Each time I make a certain journey, it crosses my mind that it might be the last time I pass that way for quite a while, so I mentally store it away for future recall.
There are a few things that I will not miss – joshing with fellow travellers on trains and tubes, for example. There aren’t any of those where I’m headed.
No more of these for a while
I also won’t miss the predictable stacking on the M25 around Heathrow, nor the uncertain lane priorities on the Denham roundabout, much less the tedious amount of time it takes to get from anywhere in London to anywhere else in London.
There are other things whose absence will create an occasional ache – wandering through an English wood, in and out of dappled sunlight, for example. Trees of more than my height are notably absent at the 64th parallel and thereabouts.
A walk in the woods – no more of that either
I will also miss the gorgeous undulations of Salisbury Plain, spread before me on journeys up and down the A303, along with the atmosphere at Home Park on a matchday that calls me there so often.
Salisbury Plain, adjacent to The Shire
But as I make my way from one farewell event to another, the rapidly approaching date of departure jostles for primacy in my mind, barging sentimentality aside, along with the pressing priority of the distillation of my life into two and half bags. It’s actually not been too hard to do.
A previous trip to Iceland saw me separated from my luggage for a few days and it was then that I discovered just how little a person actually needs, compared to the vast amount of bits and pieces that we allow ourselves to be weighed down with in normal circumstances.
Reducing a flat full of books, films, CD’s, pictures and other ephemera to a few cardboard boxes to be stored away, along with two bags of the bare essentials to begin anew elsewhere has been a liberating and enlightening process.

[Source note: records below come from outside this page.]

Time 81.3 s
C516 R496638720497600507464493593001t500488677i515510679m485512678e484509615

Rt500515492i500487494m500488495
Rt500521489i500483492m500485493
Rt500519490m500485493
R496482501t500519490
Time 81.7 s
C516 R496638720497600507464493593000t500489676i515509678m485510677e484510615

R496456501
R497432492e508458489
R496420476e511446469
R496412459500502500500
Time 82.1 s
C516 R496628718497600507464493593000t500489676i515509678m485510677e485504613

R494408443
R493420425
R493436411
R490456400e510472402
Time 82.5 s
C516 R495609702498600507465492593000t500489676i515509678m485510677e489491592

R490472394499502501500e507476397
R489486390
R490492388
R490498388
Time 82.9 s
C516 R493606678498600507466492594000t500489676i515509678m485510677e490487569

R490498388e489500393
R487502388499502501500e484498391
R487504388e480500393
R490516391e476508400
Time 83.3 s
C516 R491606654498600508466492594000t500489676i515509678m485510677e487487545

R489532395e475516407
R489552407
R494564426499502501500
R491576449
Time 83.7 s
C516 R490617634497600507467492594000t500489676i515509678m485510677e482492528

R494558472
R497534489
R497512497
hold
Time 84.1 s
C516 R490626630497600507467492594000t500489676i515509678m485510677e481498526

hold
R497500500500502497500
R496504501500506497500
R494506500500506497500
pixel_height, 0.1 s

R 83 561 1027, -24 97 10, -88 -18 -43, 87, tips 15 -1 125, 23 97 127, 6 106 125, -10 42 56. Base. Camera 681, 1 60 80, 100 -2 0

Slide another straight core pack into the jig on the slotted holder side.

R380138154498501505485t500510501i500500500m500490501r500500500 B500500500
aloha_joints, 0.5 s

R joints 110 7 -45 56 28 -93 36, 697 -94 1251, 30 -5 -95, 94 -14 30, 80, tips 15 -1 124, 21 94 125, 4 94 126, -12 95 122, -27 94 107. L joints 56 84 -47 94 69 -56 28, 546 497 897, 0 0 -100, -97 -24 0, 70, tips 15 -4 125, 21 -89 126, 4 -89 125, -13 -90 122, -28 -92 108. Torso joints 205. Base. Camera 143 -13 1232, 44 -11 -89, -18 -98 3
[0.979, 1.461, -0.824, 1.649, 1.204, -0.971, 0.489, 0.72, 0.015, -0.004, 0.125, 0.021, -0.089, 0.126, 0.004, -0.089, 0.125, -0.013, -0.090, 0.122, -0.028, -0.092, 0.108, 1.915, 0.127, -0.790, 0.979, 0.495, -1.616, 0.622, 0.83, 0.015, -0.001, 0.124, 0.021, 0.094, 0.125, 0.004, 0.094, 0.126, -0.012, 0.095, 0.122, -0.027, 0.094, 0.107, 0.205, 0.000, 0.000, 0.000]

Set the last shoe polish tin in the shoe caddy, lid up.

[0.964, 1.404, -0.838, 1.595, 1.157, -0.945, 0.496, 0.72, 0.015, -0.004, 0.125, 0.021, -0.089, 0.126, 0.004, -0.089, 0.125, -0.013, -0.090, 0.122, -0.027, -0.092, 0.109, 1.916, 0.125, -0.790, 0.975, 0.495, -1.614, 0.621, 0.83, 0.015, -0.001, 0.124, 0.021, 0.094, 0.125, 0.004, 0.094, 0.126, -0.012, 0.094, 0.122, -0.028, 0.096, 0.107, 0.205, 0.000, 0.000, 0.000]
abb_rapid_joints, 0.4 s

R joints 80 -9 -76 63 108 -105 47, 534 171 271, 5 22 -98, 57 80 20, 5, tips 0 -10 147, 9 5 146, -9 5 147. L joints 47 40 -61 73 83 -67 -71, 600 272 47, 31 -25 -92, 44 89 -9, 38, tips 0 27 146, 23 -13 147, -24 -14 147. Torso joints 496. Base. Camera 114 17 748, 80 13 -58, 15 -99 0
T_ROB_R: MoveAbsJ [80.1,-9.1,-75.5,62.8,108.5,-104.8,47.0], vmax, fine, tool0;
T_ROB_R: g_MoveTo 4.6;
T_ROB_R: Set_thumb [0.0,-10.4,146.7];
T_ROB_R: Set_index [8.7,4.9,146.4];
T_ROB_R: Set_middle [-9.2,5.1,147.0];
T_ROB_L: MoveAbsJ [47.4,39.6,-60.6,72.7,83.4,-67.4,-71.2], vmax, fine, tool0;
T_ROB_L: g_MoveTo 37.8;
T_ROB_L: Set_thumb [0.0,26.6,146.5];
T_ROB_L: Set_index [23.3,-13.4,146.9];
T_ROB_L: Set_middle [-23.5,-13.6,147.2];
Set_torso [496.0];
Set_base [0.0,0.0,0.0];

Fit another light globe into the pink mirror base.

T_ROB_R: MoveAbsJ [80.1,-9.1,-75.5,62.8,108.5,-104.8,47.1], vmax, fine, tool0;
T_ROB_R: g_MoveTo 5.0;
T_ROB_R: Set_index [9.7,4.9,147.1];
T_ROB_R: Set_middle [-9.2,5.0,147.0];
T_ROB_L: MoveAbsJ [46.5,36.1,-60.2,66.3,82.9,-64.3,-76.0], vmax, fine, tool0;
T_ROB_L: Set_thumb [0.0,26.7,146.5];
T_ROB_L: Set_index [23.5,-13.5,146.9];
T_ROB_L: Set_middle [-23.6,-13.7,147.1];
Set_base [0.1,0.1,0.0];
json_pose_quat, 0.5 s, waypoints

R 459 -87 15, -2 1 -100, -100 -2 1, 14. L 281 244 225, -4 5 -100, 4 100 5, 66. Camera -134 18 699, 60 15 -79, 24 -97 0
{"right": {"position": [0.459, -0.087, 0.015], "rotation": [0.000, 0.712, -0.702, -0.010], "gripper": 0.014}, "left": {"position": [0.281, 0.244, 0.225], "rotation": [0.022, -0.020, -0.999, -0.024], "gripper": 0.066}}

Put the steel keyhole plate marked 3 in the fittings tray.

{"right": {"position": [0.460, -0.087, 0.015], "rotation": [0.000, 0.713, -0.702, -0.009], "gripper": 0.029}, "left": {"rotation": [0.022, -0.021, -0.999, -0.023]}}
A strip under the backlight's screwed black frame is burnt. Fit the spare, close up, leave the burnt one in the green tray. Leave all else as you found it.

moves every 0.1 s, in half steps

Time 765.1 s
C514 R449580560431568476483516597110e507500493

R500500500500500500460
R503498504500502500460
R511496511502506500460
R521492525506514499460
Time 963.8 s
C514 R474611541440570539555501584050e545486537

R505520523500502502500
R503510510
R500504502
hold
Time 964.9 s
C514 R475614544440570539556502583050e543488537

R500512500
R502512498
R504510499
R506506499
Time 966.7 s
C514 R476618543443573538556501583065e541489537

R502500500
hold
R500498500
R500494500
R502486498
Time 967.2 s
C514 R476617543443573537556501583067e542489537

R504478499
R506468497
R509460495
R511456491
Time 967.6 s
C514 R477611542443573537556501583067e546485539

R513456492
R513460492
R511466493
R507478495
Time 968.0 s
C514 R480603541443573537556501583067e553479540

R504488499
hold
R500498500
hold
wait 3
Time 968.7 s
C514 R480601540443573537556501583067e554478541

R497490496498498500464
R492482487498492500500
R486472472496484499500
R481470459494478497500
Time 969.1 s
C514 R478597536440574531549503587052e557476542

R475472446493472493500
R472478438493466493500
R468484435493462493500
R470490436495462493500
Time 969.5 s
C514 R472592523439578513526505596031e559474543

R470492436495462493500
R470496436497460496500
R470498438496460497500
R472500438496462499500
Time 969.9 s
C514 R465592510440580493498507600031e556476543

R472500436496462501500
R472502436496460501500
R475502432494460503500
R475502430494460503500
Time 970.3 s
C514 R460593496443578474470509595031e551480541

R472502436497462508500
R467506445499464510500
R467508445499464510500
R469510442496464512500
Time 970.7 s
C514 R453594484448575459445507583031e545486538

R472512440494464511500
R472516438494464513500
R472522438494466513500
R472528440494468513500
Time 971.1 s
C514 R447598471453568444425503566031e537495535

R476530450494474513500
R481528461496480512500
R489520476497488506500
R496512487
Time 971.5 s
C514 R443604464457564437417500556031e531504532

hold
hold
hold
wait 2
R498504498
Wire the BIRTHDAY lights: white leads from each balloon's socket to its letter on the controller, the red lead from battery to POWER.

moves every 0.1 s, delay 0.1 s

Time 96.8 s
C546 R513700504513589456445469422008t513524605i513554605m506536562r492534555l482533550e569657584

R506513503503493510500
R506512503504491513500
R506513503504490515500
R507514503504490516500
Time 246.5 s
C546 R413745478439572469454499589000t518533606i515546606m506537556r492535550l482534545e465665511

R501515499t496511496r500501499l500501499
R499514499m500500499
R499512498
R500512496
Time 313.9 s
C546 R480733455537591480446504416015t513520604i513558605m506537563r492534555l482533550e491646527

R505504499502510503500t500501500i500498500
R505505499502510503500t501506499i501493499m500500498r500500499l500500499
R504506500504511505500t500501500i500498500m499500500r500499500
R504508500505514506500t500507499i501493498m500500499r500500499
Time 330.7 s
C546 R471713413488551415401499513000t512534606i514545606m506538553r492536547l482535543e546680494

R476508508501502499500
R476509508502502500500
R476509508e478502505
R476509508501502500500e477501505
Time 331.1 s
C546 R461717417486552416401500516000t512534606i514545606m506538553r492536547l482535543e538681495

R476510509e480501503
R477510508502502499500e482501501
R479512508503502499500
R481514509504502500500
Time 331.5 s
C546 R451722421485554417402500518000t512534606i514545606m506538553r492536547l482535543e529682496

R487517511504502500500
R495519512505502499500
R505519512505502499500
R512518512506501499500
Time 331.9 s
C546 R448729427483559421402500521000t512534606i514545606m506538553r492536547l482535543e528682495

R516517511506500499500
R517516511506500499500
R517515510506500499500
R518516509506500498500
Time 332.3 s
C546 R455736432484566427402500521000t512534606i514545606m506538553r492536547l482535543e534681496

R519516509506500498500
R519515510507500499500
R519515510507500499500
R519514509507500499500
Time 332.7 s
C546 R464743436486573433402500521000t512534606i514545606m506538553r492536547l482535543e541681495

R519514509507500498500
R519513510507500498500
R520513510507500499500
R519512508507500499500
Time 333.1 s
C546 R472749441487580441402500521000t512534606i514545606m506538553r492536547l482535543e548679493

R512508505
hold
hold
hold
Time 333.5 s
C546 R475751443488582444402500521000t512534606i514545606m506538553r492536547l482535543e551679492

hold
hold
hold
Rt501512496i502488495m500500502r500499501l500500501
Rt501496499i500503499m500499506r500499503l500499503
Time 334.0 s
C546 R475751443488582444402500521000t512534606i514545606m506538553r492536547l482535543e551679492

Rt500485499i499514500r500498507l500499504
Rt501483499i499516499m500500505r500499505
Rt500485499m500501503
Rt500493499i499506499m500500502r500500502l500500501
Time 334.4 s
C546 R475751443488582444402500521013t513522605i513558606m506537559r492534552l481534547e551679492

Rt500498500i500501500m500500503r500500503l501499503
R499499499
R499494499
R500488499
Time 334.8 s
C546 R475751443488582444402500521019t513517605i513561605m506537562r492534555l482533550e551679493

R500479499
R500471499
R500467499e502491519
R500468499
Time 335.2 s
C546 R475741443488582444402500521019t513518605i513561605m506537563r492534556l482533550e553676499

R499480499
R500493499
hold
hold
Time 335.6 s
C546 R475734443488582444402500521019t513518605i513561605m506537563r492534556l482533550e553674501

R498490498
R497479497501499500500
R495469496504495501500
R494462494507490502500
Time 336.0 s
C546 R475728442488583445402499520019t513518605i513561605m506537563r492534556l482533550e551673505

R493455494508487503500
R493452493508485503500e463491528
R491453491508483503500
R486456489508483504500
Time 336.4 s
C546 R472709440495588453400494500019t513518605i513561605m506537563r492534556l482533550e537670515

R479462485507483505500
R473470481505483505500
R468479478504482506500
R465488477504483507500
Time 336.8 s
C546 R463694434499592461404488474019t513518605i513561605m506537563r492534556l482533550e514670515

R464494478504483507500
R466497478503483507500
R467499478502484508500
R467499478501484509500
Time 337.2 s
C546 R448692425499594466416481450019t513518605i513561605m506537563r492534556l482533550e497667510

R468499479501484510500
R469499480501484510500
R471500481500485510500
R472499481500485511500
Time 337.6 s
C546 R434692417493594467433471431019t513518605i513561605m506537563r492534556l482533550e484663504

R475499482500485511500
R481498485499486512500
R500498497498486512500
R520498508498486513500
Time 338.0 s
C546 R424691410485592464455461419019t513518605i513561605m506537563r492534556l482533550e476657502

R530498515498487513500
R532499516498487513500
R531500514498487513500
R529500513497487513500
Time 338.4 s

It’s been a Spring Clean and then some.
At the end, it will really only be the people that I miss – and this little portal will be the way I can keep you all closer to hand, even at a distance of a thousand miles.
PS – I also won’t miss hearing the word “Brexit” every day.
I bet you’re going to miss the cinema knowing your love of movies. Or do they show movies in English with Danish subtitles? Or are you getting a mega sub to Netflix?